Here, however, the government asks us to assume that even if the district court had known that the sentence imposed was a dramatic variance from the highest possible Guidelines sentence, it would not have been influenced by that knowledge. We lack the government’s confidence in that assumption. After all, in addressing the § 3553(a) factors the district court began by noting the substantial weight to be given to the Guidelines in arriving at a sentence. We cannot presume that the court would not have been influenced by knowing that the sentence being imposed was 10 times as long as the maximum under the Guidelines range. Moreover, although the court gave reasons why it believed the imposed sentence was reasonable, it failed to explain what “dramatic facts” justified “such an extreme divergence from the best estimate of Congress’s conception of reasonableness expressed in the Guidelines.” United States v. Cage, 451 F.3d 585, 594 (10th Cir.2006). Unmarked in the Statement of Reasons was the section in which the court must explain why it imposed a non-Guidelines sentence. The court would need to explain what the Guidelines failed to take into account and why that omitted factor is of such enormous consequence. See United States v. Bishop, 469 F.3d 896, 907-08 (10th Cir.2006) (justification must be proportional to the variance).

In addition, we doubt the relevance of some of the considerations apparently relied on by the district court in imposing sentence.
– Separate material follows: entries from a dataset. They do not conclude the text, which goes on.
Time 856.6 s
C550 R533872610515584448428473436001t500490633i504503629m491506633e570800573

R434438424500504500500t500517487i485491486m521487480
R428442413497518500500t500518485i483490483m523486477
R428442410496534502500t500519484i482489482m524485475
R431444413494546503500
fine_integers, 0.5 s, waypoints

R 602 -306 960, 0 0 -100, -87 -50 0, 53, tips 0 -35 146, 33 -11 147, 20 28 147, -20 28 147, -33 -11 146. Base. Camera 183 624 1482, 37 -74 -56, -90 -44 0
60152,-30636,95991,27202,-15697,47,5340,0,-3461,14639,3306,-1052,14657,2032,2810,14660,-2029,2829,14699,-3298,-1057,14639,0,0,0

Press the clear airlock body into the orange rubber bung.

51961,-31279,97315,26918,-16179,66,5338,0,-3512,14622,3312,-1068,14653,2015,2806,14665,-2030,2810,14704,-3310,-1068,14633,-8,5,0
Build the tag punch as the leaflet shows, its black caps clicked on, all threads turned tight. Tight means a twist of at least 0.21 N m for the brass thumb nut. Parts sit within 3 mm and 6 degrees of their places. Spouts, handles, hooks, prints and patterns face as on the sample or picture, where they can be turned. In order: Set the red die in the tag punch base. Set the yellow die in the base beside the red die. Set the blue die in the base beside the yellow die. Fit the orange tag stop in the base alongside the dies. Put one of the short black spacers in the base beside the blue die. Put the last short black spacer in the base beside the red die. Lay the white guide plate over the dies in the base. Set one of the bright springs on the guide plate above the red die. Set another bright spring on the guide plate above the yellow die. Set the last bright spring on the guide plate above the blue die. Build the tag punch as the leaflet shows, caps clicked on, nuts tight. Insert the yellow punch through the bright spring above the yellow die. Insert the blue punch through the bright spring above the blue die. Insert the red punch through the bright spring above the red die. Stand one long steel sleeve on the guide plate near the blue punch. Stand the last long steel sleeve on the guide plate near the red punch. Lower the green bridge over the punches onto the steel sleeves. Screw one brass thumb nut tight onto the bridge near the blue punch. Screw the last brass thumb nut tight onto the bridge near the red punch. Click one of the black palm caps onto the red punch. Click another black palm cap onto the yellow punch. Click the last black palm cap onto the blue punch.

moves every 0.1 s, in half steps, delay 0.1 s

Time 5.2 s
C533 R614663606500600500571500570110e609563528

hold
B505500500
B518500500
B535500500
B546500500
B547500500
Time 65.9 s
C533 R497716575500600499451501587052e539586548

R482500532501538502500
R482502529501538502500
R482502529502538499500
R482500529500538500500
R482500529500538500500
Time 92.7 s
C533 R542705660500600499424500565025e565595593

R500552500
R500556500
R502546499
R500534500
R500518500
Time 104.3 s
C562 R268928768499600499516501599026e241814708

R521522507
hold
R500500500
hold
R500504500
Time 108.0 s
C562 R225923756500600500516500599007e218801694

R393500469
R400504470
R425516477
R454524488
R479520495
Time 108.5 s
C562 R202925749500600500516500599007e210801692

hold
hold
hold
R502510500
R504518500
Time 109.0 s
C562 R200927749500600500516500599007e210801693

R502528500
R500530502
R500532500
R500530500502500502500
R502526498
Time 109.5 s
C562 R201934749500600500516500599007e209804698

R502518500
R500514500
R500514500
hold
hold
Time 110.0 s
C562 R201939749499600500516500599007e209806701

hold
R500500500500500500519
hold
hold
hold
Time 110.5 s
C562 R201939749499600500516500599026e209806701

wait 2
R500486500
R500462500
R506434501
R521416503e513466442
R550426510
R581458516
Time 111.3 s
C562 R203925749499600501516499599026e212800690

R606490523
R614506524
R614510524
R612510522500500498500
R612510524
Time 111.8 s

As previously noted, there is no evidence to support a finding that Mr. Wittig intended a loss to the Bank; and the relationship of his loan to any loss *771intended to be inflicted on anyone else (in the Westar Case) is simply too tenuous to justify a variance from a Guidelines sentence. Indeed, if the district court is to use Mr. Wittig’s conviction in the Westar Case to increase his sentence in this case beyond what would be appropriate as a result of considering his Westar conviction as part of his criminal history, the court will need to point to specific evidence justifying the increase. In other words, we understand why Mr. Wittig’s sentence should reflect the criminal history established by his convictions in the Westar case; but we fail to understand why those convictions are otherwise relevant to his present sentence. The district court said that there was evidence that Mr. Wittig’s accommodation to Mr. Weidner was part of a quid-pro-quo arrangement in which the Bank would later loan Mr. Wittig and others the sums necessary to exercise rights to purchase Westar stock, a central component of the scheme charged in the Westar case. The government, however, has failed to point us to that evidence, and we note the apparent inconsistency between the claim that Mr. Weidner needed such a quid-pro-quo inducement and the claim that exercise of the purchase rights was extremely advantageous to Mr. Wittig (thereby suggesting the attractiveness to the Bank of financing the purchases).

III. CONCLUSION

We VACATE Mr. Wittig’s sentence and REMAND for resentencing in accordance with this opinion. Mr. Wittig’s motion to enforce the mandate is DENIED.

This order and judgment is not binding precedent, except under the doctrines of law of the case, res judicata, and collateral estoppel. The court generally disfavors the citation of orders and judgments; nevertheless, an order and judgment may be cited under the terms and conditions of 10th Cir. R. 36.3.